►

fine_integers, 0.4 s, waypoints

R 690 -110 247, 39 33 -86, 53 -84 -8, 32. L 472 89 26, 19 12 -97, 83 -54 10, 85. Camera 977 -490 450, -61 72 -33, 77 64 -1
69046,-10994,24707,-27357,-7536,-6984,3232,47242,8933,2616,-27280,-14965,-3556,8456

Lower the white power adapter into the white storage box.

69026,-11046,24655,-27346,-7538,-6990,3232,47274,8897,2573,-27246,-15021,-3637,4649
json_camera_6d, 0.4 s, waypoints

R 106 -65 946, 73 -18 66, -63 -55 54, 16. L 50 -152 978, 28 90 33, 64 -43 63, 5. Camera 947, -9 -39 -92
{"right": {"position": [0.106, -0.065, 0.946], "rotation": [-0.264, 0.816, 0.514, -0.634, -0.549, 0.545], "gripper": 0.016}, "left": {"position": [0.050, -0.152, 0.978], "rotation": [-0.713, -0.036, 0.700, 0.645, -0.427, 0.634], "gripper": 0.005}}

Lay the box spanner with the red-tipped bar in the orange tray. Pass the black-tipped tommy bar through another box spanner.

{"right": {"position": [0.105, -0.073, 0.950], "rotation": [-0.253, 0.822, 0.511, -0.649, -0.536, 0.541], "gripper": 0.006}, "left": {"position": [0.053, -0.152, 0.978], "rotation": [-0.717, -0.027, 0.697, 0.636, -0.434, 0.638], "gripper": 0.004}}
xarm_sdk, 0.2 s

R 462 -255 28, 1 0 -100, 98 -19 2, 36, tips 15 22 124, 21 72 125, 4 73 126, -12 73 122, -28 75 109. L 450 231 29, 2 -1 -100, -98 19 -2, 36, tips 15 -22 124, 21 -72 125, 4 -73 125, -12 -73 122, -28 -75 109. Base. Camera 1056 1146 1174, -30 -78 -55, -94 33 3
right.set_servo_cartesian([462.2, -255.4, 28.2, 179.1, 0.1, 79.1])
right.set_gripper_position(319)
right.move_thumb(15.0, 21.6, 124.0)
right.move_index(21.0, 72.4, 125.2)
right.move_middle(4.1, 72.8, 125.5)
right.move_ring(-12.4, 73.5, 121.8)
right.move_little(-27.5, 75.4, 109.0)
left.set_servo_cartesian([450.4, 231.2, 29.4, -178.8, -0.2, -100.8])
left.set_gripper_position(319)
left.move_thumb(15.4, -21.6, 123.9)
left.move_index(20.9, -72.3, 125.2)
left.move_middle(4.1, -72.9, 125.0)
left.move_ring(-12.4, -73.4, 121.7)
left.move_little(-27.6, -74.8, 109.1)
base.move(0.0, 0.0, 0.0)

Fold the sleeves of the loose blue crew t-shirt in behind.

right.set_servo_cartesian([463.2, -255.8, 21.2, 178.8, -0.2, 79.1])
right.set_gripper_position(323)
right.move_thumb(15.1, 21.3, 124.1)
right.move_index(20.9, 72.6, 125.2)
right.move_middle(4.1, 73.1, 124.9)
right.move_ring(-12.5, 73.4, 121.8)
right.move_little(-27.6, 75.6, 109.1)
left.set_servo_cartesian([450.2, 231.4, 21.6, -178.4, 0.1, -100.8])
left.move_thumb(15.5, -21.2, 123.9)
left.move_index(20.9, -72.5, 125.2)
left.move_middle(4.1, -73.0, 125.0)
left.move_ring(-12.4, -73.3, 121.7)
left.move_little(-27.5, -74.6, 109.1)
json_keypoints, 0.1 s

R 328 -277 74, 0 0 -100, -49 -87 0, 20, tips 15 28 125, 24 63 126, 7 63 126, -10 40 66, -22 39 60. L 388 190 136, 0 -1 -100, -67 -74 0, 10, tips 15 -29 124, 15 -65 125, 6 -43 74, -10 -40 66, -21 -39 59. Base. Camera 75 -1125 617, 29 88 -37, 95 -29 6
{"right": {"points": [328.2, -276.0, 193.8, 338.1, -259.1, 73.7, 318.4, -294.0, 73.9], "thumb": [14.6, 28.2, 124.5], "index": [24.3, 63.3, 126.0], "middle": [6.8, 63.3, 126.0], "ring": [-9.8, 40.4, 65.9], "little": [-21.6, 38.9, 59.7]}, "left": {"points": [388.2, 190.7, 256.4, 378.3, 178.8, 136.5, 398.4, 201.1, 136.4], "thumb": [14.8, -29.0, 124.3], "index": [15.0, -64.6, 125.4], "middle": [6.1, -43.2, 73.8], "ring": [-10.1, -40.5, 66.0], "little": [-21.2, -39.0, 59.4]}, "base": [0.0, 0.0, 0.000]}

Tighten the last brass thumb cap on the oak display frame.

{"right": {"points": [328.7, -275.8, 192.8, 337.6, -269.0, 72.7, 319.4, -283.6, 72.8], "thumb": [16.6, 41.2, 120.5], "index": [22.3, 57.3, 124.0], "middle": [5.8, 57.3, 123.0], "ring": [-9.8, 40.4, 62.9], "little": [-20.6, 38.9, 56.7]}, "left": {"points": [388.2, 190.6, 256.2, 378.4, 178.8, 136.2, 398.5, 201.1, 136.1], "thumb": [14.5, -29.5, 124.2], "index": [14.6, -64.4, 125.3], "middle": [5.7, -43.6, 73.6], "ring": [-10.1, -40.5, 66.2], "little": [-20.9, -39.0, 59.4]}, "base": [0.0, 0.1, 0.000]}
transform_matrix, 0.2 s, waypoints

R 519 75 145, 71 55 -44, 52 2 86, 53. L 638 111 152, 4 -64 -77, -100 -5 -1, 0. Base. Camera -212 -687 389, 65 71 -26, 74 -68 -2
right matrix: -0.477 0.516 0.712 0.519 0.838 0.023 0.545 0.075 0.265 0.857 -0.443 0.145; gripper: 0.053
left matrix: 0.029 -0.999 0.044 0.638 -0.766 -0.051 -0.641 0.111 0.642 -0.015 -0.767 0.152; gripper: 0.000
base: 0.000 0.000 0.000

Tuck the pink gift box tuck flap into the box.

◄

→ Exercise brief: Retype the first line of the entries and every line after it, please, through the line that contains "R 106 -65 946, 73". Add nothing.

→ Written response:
fine_integers, 0.4 s, waypoints

R 690 -110 247, 39 33 -86, 53 -84 -8, 32. L 472 89 26, 19 12 -97, 83 -54 10, 85. Camera 977 -490 450, -61 72 -33, 77 64 -1
69046,-10994,24707,-27357,-7536,-6984,3232,47242,8933,2616,-27280,-14965,-3556,8456

Lower the white power adapter into the white storage box.

69026,-11046,24655,-27346,-7538,-6990,3232,47274,8897,2573,-27246,-15021,-3637,4649
json_camera_6d, 0.4 s, waypoints

R 106 -65 946, 73 -18 66, -63 -55 54, 16. L 50 -152 978, 28 90 33, 64 -43 63, 5. Camera 947, -9 -39 -92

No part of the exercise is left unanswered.